Формально Ларри работал фотокором на австралийские издания. В дельте Меконга, будучи рейнджером, он получал в бюро Си-Би-Эс телекамеру, шел в бой и снимал мелькание теней на плечах и касках бегущих морских пехотинцев, оторванные минами ступни, гримасничающие лица, кровь из рваных артерий, разрывы гранат, раскуривание сигарет с марихуаной у трупов в пластиковых мешках… Фамилию Ларри однажды обозначили в титрах телевизионного репортажа. С этого началась его карьера камерамена… Но она не кормила. По крайней мере, так, как он этого хотел.

От журналистского клуба, где Ларри намеревался выпить пива, до места, где валялся с простреленной головой тучный китаец, было около километра. Ларри знал, что расследования или шума не будет ни этим поздним вечером, когда труп найдут, ни утром, ни долгие годы потом. Ларри подумал, что ему случалось пить пиво, правда, не бочковое, а консервированное баночное, сидя в ногах у стонущих раненых, ожидающих вертолета… Пиво в компании умирающих. Такое название подошло бы к книге воспоминаний.

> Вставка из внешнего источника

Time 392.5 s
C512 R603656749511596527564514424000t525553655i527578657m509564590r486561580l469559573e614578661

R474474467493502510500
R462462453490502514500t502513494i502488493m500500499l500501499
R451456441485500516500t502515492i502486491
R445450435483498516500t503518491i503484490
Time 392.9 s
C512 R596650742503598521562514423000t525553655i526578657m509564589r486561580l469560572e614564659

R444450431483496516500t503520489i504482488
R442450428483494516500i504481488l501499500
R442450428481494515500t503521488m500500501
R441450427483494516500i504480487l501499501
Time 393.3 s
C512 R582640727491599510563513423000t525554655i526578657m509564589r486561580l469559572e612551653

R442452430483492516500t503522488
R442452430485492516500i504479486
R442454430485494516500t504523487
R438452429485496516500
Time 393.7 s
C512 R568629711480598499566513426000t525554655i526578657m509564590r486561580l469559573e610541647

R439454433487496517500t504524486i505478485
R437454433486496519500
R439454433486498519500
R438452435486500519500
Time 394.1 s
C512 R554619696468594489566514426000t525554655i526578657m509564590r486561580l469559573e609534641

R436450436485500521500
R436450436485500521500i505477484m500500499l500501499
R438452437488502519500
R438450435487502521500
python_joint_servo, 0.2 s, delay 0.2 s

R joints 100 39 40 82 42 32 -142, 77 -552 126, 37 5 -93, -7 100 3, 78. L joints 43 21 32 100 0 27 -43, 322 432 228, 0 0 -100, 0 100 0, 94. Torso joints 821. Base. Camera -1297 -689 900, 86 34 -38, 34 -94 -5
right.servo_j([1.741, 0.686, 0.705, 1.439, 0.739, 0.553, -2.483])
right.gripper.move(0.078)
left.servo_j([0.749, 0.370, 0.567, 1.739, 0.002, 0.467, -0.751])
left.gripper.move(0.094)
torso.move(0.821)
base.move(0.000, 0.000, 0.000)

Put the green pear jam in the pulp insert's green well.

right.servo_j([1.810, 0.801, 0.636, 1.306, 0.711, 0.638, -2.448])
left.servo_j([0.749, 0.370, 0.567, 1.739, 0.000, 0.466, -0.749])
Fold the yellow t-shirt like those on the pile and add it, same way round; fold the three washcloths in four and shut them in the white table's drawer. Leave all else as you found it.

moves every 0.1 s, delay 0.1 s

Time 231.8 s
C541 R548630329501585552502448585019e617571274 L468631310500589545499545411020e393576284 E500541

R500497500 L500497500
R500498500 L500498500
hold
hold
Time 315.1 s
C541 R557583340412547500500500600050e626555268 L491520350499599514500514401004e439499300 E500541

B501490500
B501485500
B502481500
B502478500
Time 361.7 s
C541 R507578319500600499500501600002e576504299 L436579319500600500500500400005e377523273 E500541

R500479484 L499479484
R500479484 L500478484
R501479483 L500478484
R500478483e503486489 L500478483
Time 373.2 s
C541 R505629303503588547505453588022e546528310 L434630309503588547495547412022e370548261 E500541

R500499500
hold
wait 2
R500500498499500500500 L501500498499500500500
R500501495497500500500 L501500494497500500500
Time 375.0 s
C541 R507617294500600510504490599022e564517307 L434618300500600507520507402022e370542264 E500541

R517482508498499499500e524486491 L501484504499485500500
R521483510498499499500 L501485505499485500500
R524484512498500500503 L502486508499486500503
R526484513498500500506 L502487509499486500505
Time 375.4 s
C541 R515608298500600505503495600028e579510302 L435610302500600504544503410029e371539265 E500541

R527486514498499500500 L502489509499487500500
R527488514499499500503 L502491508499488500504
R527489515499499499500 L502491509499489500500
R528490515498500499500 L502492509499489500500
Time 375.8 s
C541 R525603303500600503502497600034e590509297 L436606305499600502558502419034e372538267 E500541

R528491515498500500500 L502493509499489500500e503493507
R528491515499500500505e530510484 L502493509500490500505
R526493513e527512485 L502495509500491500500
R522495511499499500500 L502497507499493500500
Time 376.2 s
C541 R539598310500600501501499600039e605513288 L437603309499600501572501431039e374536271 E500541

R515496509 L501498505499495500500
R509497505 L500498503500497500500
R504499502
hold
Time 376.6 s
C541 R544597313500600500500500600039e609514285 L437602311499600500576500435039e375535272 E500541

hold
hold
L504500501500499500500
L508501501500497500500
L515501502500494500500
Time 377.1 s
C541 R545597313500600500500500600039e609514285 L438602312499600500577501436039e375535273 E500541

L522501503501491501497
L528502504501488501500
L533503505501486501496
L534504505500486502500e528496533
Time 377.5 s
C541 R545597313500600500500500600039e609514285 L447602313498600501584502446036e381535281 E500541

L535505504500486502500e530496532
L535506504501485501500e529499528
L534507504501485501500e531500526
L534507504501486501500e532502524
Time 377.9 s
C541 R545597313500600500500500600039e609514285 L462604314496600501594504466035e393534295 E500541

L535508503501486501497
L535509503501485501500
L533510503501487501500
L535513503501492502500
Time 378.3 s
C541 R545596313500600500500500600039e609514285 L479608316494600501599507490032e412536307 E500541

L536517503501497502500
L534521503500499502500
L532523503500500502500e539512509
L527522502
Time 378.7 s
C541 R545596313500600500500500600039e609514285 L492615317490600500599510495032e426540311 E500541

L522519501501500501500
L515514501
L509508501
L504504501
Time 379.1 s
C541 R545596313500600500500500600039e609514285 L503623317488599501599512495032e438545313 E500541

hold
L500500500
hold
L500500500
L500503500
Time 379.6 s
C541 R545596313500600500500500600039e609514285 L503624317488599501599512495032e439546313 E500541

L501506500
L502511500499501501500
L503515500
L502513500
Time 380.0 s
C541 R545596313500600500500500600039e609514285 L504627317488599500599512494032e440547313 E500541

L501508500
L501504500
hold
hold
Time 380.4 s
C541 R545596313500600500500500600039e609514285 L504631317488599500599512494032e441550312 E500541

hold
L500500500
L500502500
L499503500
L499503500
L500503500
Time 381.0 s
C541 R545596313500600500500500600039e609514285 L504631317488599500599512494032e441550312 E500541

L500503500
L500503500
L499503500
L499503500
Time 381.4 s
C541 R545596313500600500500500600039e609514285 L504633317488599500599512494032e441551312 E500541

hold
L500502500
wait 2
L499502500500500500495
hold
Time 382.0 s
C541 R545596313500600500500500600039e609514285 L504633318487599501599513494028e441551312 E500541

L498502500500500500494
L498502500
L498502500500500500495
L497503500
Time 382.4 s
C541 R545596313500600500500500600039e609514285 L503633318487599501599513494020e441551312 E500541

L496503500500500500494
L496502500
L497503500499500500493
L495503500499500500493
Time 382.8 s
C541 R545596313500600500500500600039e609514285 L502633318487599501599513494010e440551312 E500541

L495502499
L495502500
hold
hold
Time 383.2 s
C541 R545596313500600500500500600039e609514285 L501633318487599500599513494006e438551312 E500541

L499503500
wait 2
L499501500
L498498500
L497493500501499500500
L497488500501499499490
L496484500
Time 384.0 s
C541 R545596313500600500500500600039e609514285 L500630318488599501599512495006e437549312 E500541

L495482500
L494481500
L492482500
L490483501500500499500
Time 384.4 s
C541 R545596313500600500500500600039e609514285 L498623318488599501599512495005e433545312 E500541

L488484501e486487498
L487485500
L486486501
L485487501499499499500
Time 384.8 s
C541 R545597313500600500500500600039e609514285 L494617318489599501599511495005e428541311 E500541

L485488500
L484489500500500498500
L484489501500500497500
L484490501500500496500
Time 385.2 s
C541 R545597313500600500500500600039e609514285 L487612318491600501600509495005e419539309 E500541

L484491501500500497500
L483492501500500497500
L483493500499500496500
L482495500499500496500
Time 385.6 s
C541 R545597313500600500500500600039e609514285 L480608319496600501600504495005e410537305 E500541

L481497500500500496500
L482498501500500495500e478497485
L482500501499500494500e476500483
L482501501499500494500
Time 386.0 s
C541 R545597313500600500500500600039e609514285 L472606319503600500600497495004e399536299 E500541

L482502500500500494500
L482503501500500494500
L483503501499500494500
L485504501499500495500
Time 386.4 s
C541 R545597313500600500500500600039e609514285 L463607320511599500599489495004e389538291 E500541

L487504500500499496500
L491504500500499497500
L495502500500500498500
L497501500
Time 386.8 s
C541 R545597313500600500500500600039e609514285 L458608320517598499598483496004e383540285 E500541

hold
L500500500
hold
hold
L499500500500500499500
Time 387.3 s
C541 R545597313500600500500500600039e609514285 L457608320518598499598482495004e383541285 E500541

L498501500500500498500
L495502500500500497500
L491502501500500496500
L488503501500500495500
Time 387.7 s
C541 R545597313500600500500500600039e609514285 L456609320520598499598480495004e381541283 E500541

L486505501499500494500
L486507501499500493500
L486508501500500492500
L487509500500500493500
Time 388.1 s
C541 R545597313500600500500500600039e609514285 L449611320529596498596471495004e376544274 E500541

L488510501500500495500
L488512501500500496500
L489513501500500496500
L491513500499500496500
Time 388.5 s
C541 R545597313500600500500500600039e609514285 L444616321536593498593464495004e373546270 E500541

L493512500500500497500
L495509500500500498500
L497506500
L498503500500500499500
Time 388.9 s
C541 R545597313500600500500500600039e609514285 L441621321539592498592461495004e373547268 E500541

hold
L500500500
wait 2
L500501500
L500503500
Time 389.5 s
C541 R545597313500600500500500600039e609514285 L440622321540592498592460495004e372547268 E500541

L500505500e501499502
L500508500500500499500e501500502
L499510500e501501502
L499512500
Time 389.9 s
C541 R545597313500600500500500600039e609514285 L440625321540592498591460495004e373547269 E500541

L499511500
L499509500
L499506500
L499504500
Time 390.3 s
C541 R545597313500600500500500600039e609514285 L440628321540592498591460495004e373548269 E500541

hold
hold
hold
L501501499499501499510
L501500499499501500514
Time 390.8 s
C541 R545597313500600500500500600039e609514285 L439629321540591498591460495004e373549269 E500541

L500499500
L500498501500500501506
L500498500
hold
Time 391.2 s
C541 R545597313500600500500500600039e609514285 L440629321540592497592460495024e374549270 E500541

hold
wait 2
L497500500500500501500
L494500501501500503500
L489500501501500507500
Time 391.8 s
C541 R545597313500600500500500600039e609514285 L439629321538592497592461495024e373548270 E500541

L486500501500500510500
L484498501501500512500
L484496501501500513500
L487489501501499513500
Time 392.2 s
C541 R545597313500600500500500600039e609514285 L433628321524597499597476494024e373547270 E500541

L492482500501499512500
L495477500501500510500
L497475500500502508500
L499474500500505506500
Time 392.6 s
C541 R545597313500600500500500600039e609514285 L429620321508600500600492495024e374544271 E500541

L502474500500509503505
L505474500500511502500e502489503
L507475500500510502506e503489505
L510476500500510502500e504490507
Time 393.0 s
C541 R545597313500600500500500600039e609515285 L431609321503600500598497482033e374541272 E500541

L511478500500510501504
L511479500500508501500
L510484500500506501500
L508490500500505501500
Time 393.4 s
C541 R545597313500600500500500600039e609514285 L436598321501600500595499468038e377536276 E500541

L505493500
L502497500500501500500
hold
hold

«Ах ты, шиза!» — ласково, ценя собственный несомненный талант, сказал себе Ларри, представив суперобложку со своим портретом. Портретом, на котором обязательно видна табачная крошка, застрявшая в усах… Ларри предпочитал скручивать сигареты из трубочного табака. Им приятно пахли пальцы. Вот как сейчас, когда он стирает с усов пивную пену…

Ближе к полуночи в кафе «Эдельвейс» возле паромного причала на острове Сентоза, в полукилометре от Сингапура, коричневый бенгалец тоскливо смотрел через пролив на притушенные огни города. Звали его Мойенулл Алам. Он наслаждался мороженым «тутти-фрутти», которое запивал глоточками черного кофе.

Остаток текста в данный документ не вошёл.